My vision of modern Turkey was occluded. The west view of the orient
has always been a distorted projection of its own negative cultural
capabilities, and I had absorbed plenty on the Turkish downside.

The vast oblong territory between the black sea and the Mediterranean,
the Middle East and the Aegean, styles itself as a democratic,
modernising bulwark against Islamic fundamentalism. But was Turkey also
the implacable pursuer of territorial claims in Cyprus and Kurdistan,
which meant that the former had remained for three decades with its
sovereignty in escrow, and the latter an unmentionable word, a
non-designation?

Shortly before I arrived, the case of Abdullah Ocalan, the Kurdish
rebel leader captured by the Turks and sentenced to death, was referred
to the European Court of Human rights. The Turkish government had
agreed to abide by the courts decision, and in a sense this was the
very pivot around which Turkish membership to the European
Community-still a matter of debate-revolved.

Despite what has been achieved in Turkey during the last 80 years of
Kemalism, presented in Turkey as an ideology by the ‘father of the
Turks’-Ataturk, those achievements remain permanently in question. Vast
numbers of Turks must realise that they will either be openly non
Muslim, or “post-Muslim’’ or as we are informed are already largely
“post-Christian”. The worry is that all these can be traded up or down
(depending on your point of view) to the real Kemalist thing: TURK’TEN
BASKA DOSTU YOKTUR (The only friends of the Turks are Turks).

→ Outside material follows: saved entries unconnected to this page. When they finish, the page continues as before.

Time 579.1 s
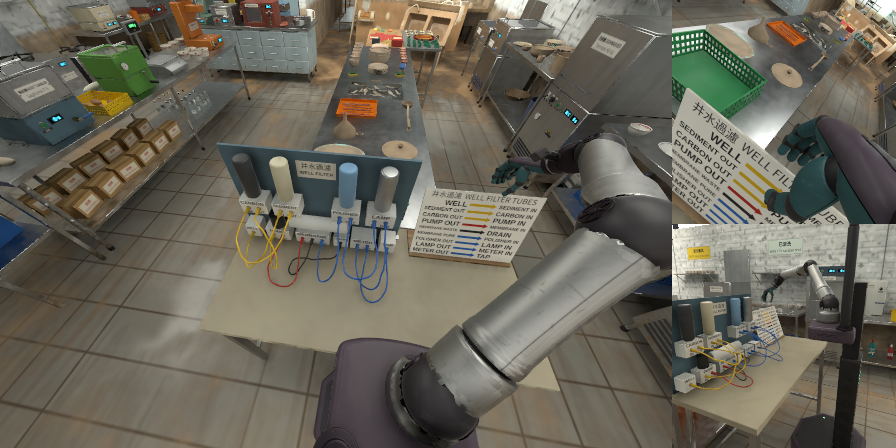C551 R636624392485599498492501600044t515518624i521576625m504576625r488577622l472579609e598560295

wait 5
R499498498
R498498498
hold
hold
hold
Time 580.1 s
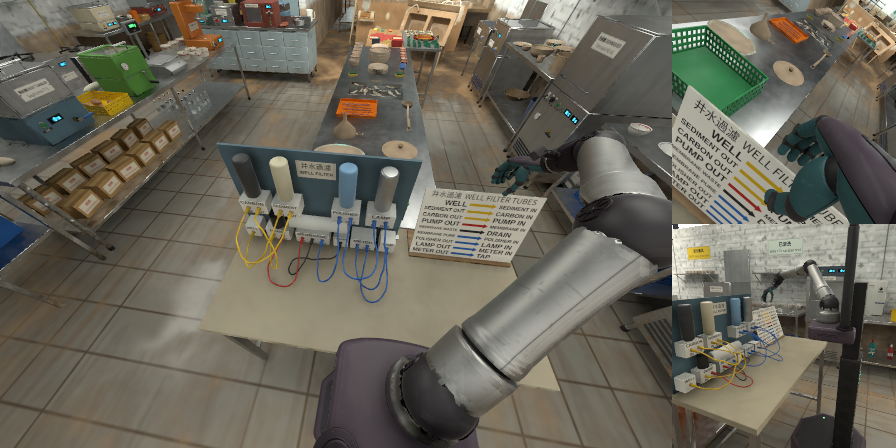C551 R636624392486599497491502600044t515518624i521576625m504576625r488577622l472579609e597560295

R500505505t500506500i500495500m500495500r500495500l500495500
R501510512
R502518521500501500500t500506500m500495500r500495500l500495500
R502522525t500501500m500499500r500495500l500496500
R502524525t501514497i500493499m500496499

In rural Turkey there are more such people than there are the kind of
Turks whom tourists and American officials meet on their careful
itineraries. Go off the beaten track and try the Mevlevi Festival. Held
each year in the week preceding Rumi’s death-17th December 1273. Rumi
was an Afghan poet whose works has been compared to that of
Shakespeare. 

Join the pilgrim, eat Kebab, discuss religion and science (I am the
Kebab God is the gut) then eat Kebab again. It is difficult not to
think of this nation as a fervid-to-overheated kind of a place,
physically proximate, but linguistically and culturally isolated.

Thus, when the issue of Turkey is discussed attention is restricted to
Turkey’s role as a model to the Moslem world. There is another respect
to which Turkey should be a role model, which is of no slight
significance: the West.

We often overlook a rather important fact, that Turkish awful human
rights record rely crucially on a) massive US military support and b)
the cowardice and dishonesty of artists, academics, journalists,
publishers and others who refuse to permit the US role be known.

Turkey has been a close ally to the US since World War II, then a
launching pad of nuclear missiles, and also as part of a ring of
peripheral states that protects US interests in the crucial
energy-producing regions in the Middle East. It is assumed that Turkey,
despite tensions with Iran-a natural trading partner, will be a loyal
client and it’s entry into the EU, it is expected, will dilute the
influence of Germany and France, the economic power houses of Europe.

But to allow into the EU a country of almost 70 million people, to move
freely, about the entire European community without control or
oversight is a security nightmare.

When Turkey’s application is turned down, the Turkish authorities
working with the Americans, should long before have prepared to place
the blame where the blame is due: the bad image of inoffensive and
moderate Turkish Islam. Let Turkish fury be vented not at “Christian”
Europe but those who they can pretend have perverted Islam.
In that way, the rejection of Turkey’s membership might lead to a
renewal of Kemalism, the wider understanding that Turkish identity is
far more than Islam, that it predates it.